Everyman Media Group has announced the sudden departure of CEO Richard Scrimgeour, following a significant profit warning that sent the company’s shares tumbling. Scrimgeour joined ATC’s Board in January 2021. During his tenure, the company’s stock price nosedived by a historic 76%. His departure follows just weeks after a disappointing trading update that cited tougher-than-expected trading conditions.
The company runs 49 venues throughout the United Kingdom and is known for its plush recliner seating and chef-driven menus. It projects total operating revenues of £114.5 million for 2025. This figure is a £121.5 million or 6.5% downward revision from earlier forecasts. Everyman Media Group is promising such good value that we’ll see underlying earnings of at least £16.8 million this year. This figure is significantly less than their previous estimate of £19.9 million.

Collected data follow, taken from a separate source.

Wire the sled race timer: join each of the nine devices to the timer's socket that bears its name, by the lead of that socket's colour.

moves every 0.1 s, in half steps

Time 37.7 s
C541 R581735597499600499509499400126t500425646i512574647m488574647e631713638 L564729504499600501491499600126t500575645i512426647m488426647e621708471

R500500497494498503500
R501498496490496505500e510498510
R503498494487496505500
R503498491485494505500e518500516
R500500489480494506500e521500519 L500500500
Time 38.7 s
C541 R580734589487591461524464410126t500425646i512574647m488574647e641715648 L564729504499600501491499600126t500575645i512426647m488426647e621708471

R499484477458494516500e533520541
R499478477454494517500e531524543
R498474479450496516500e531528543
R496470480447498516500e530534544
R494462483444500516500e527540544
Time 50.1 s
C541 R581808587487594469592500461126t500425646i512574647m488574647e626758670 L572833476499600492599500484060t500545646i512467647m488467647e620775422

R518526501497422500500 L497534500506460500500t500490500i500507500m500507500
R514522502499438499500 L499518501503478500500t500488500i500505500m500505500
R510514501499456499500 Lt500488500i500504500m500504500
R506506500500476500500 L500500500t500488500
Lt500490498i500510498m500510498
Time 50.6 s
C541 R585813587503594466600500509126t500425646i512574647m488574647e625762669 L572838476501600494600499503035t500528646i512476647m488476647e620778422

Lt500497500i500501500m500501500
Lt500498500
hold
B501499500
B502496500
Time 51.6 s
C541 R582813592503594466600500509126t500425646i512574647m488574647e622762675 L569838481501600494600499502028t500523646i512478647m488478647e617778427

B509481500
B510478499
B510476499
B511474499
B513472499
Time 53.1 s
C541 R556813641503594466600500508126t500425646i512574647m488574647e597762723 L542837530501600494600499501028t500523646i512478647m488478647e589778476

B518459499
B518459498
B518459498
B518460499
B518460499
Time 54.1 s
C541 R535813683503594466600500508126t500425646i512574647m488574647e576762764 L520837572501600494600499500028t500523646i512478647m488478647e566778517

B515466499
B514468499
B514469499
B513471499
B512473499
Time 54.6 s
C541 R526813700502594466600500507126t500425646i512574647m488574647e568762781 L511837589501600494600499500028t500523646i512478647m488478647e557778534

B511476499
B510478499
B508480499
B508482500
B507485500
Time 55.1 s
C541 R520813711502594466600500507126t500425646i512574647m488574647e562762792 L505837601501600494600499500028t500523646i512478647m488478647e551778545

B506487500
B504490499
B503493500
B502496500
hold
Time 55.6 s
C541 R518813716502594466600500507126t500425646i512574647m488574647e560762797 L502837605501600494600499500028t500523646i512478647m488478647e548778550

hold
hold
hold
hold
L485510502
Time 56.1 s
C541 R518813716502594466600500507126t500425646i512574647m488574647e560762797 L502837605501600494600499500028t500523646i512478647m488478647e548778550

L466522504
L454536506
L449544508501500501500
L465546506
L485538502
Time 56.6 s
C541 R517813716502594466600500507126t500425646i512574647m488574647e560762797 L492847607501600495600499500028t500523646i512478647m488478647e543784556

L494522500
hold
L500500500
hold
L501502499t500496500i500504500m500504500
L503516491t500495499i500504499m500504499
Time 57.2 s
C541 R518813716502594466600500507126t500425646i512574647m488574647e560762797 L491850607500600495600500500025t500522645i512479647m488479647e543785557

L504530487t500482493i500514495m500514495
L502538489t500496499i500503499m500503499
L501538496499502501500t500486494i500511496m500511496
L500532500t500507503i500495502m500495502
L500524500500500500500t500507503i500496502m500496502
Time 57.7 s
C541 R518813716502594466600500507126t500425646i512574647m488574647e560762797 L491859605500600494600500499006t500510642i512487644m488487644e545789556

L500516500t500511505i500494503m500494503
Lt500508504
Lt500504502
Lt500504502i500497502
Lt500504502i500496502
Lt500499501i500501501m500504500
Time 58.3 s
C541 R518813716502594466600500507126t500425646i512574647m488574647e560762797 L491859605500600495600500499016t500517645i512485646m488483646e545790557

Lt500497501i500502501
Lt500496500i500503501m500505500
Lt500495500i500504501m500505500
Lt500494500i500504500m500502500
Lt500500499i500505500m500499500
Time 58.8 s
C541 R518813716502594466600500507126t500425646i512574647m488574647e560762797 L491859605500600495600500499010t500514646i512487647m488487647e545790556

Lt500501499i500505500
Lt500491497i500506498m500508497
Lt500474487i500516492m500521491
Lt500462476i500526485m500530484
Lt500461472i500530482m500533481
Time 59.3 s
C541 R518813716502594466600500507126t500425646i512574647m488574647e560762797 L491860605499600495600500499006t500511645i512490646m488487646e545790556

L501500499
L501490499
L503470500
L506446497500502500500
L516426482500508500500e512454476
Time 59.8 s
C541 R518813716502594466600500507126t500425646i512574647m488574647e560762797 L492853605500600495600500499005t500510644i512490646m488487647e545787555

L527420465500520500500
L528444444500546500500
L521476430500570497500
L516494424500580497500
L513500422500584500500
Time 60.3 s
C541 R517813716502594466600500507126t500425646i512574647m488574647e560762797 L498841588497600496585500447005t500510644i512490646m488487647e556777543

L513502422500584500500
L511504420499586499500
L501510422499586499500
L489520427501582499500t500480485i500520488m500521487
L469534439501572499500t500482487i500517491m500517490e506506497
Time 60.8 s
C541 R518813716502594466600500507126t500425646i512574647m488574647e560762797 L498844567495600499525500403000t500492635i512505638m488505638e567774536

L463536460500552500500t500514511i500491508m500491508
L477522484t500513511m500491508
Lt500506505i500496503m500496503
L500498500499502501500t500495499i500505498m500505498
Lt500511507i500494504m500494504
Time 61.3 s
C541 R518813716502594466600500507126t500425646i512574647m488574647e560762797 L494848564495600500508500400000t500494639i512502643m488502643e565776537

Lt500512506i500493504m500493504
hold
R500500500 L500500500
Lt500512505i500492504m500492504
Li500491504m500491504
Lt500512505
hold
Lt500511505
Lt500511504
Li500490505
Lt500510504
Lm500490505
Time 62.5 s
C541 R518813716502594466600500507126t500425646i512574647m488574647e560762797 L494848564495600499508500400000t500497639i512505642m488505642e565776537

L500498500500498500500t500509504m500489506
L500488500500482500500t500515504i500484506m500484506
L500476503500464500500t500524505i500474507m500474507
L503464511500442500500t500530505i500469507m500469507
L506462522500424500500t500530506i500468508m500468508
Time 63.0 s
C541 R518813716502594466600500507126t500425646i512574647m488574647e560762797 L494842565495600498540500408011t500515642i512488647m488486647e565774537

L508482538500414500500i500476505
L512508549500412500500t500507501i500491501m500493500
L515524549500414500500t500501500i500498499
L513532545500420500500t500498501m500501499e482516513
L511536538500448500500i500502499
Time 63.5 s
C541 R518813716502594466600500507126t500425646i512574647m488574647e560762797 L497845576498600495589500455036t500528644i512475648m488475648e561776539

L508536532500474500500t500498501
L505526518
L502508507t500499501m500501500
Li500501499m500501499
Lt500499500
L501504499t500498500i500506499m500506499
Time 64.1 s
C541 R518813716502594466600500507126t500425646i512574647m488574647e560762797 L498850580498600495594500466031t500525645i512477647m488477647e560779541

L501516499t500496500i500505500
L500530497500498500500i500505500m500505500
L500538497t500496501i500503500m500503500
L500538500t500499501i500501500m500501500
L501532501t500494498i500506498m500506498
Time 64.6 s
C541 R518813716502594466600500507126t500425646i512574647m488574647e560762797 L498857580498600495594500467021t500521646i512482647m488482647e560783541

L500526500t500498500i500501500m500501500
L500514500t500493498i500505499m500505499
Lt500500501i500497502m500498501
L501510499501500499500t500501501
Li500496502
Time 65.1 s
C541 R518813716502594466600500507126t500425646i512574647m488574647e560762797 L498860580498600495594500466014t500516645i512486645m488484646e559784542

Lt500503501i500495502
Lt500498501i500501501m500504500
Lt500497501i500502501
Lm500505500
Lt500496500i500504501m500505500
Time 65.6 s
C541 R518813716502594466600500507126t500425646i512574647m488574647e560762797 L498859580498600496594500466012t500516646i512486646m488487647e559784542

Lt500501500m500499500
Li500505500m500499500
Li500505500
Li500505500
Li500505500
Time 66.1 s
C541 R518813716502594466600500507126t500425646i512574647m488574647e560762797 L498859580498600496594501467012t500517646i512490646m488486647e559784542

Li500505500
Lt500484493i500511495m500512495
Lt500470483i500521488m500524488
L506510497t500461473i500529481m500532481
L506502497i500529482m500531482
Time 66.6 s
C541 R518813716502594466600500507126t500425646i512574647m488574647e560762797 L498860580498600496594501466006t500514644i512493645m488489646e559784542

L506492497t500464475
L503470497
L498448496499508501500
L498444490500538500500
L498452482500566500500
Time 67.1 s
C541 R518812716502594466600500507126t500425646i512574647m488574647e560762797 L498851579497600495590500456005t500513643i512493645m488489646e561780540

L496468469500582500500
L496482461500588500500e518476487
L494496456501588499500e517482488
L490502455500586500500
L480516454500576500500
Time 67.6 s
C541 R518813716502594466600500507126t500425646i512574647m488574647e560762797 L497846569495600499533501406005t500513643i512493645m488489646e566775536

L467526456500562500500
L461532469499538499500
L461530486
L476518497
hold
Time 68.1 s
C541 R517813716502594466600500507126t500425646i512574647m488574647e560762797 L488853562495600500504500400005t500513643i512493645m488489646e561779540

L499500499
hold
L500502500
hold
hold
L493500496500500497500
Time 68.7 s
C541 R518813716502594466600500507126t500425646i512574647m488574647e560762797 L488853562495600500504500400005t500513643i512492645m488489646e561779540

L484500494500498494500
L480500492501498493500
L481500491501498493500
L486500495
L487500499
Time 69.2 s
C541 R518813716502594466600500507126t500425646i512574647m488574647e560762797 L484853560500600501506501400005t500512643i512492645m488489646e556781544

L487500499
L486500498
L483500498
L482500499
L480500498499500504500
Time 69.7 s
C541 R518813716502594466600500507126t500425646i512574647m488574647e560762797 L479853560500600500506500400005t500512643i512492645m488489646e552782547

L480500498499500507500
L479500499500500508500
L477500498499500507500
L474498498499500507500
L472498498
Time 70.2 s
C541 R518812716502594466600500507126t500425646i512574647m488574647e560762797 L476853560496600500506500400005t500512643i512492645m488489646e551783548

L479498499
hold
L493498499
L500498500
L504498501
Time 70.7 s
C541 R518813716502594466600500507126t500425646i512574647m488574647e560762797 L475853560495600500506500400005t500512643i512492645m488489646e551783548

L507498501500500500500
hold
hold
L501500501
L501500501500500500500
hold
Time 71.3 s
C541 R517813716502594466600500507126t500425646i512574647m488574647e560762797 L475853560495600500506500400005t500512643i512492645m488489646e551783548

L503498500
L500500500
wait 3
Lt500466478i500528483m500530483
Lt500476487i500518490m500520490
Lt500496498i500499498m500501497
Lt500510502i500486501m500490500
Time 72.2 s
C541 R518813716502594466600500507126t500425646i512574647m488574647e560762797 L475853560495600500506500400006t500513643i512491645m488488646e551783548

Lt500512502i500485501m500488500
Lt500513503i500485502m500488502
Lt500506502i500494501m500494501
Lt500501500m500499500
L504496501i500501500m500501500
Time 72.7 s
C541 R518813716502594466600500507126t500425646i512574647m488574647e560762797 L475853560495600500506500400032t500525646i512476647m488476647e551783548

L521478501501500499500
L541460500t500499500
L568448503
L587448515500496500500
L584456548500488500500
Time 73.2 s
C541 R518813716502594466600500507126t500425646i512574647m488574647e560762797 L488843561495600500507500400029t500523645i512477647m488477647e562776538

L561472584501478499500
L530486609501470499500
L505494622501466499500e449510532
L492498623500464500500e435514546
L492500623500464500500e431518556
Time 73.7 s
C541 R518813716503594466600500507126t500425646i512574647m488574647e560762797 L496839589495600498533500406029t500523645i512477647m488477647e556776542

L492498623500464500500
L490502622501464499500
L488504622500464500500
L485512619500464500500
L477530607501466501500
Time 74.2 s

The trading update published on December 10 came crashing down with bad news. It said that sales in the final month of the year were “softer than expected.” In the wake of this announcement, the company’s stock tanked 20%, immediately triggering a reset on leadership and vision.
Scrimgeour’s tenure, though, was not without challenges, including steering the association through the unprecedented impact of the Covid-19 pandemic. He was instrumental in making sure the business emerged out of it stronger and better and took the business through that recovery. Compared to that health crisis, he’s more than tripled his revenue.
“Richard played a pivotal role in the team that successfully led the business through its recovery from Covid, more than doubling revenue,” – Philip Jacobson, Chairman of Everyman Media Group.
With Scrimgeour’s exit, the company hopes to soon implement a turnaround program. Chairman Philip Jacobson could not be more clear about the need to be strategic in the changes we pursue.
“We are opting to remove it from the public spotlight to enact a turnaround programme,” – Mr. Coatsworth.
Before joining Everyman Media Group Scrimgeour was head of Cote Brasserie, a chain of French restaurants since 2015. His time in the hospitality sector provided him with a fresh pair of eyes to examine the cinema industry. It was only a temporary measure that proved insufficient to shore up investor confidence amid drastic market volatility.
Going forward, Everyman Media Group will need to balance this change as they begin to pay for it with the clear concerns expressed by investors and stakeholders. The company’s prospects to recover from its current fiscal strife will be heavily reliant on its upcoming plans and leadership vision.